Mascaranti entered the butcher’s shop, and dragged the bison inside and across the carpet of cigarette butts and blood, which was what the floor of the shop had become. Meanwhile, Duca went to the woman, who was standing next to the white Opel and seemed not to have yet understood what had happened, she would never have imagined that her Claudino could end up like that, and so abruptly.
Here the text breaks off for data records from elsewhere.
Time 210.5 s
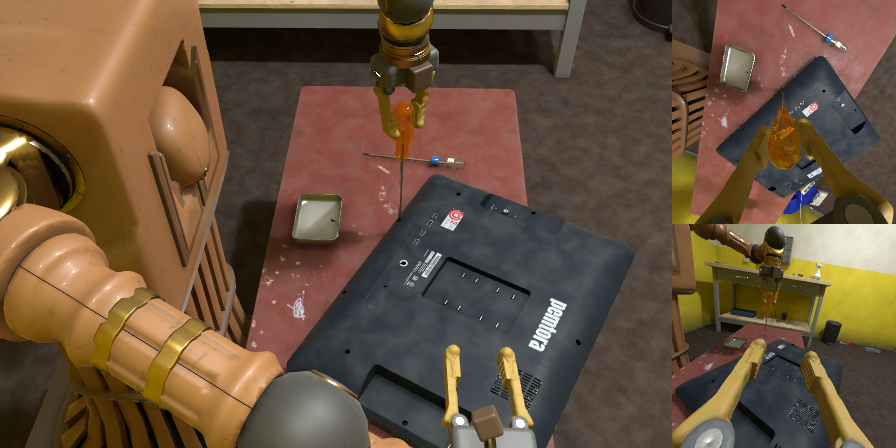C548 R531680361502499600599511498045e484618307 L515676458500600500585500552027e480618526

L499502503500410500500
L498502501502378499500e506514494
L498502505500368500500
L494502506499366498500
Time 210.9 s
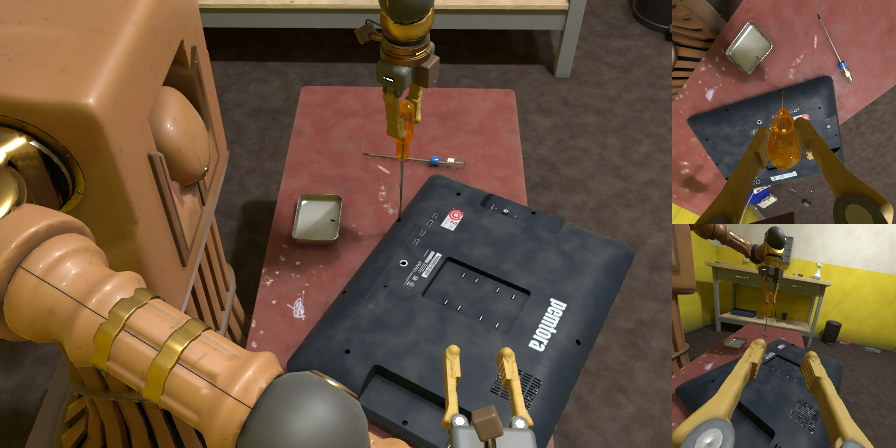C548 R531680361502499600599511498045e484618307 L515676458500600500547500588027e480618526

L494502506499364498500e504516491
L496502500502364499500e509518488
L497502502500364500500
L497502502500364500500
‘Get in the car and go,’ he said. ‘I’ll give you three hours to leave the country, in three hours all the border posts will be informed. Go!’ he screamed. He had become a wicked person, because the woman would kill herself trying to get to the French border in three hours, and that was precisely what he wanted. ‘Go, I said!’ And as she jumped in behind the wheel and started the engine, he screamed at the young man on the motor scooter, who was still there, ‘Get out of here and leave us alone!’ And he went into the butcher’s shop, lit in the middle of the day by those six lamps as powerful as small suns, and closed the loose door against the sun and the wind and the bright spring day outside.
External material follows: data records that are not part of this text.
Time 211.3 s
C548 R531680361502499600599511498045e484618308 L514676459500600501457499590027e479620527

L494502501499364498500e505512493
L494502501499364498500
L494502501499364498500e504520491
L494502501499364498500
‘Look, Dr Lamberti,’ Mascaranti said in a weak voice, holding open the door to the cold room. There was a contraction, a twisting, in his stomach even though, as a policeman, he had seen a lot of things in his life.
Duca took two steps forward and looked: he was a doctor and had attended the required number of anatomy lessons but the inhuman mess that had been made of that body was greater than his own powers of resistance, and he clenched h
is jaws and said, ‘Close the door.’
Mascaranti closed it, then retched. ‘I’m sorry,’ he said.
‘Go and phone the house, and then the morgue.’
‘We’ll need a waterproof sheet.’
‘Yes, tell the people in the morgue. I’ll keep an eye on this fellow.’ He leaned over the unconscious Claudio Valtraga, touched him with disgust and immediately found his gun, a small but solid and efficient Beretta. In silence, he handed it to Mascaranti.
‘Keep it, Dr Lamberti,’ Mascaranti said, ‘he’ll come round in two minutes and you’ll be alone with him while I’m phoning.’
‘I don’t like guns,’ Duca said, ‘I don’t enjoy using them, I prefer my fists.’
Mascaranti refused to take the gun. ‘Dr Lamberti, the two of us couldn’t control this guy without a gun.’
‘Take the gun and go and phone!’ Duca shouted.
Shouting is a more convincing method than speaking. Reluctantly, Mascaranti took the Beretta and went out.
Duca looked at the monumental figure of Claudio Valtraga on the floor. Not with hate, Dr Duca Lamberti, not with hate, this isn’t about revenge, it’s about justice, yes, that’s understood, a man capable of doing what he had done to a fellow human being, with the help of a saw for cutting bones, arouses ill feeling, but a civilised person has to overcome this ill feeling, he has to understand he is dealing with misfits, with people who would not have reached this point if they had been properly educated.